Several other versions of mid-IR diagnostic diagrams (with lines at different wavelengths) are similarly well suited for a distinction of excitation mechanisms. This allows to cover different redshift ranges or to adjust the method to the wavelength coverage of different detectors. For instance, it is possible to replace [S IV]10.5 $\mu$m with [O IV]26 $\mu$m, and [Si II]34 $\mu$m with [Fe II]26 $\mu$m (Figs. 10 and 11). Similar diagnostic diagrams, based on theoretical modelling, with different sets of (mostly weaker) lines have been proposed by Spinoglio & Malkan (1992) and Voit (1992). In contrast to the optical VO diagrams, the mid-IR versions can be applied to dusty systems with much higher extinctions, such as Ultraluminous Infrared Galaxies (ULIRGs). ULIRGs are believed to be local analogues of those distant dusty galaxies, which are (and will be) found in great numbers in deep infrared galaxy surveys. As discussed above, the identification of their energy source will be a major task for future infrared missions. In Fig. 10 we show the position of the well known ULIRG Arp 220 (Sturm et al. 1996). Its position in the diagram is consistent with predominant powering by intense star formation, which is in accordance with earlier studies (e.g. Sturm et al. 1996; Genzel et al. 1998).
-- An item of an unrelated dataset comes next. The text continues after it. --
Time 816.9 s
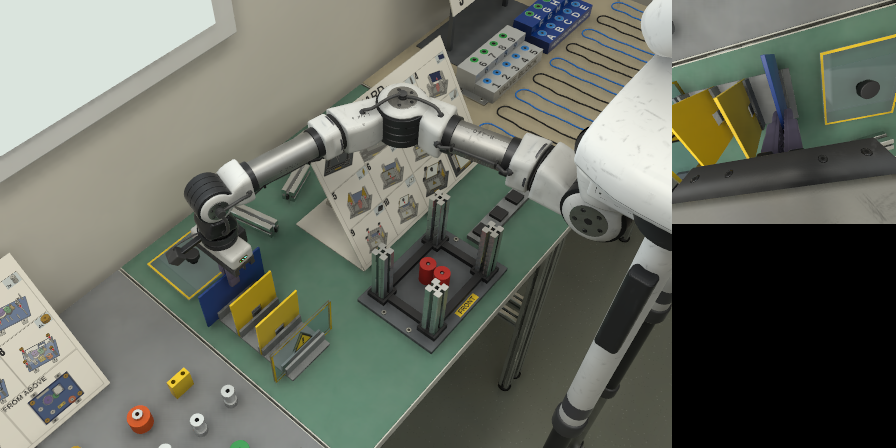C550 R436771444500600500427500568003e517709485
Figure 12: [O IV] luminosity vs. MIR luminosity for AGNs (diamonds) and starburst galaxies (stars). Composite sources (see text) are indicated as triangles.

Figure 13: [Ne II] luminosity vs. MIR luminosity for AGNs (diamonds) and starburst galaxies (stars). Composite sources (see text) are indicated as triangles.

Figure 14: [O IV] luminosity vs. FIR luminosity for AGNs (diamonds) and starburst galaxies (stars). Composite sources (see text) are indicated as triangles.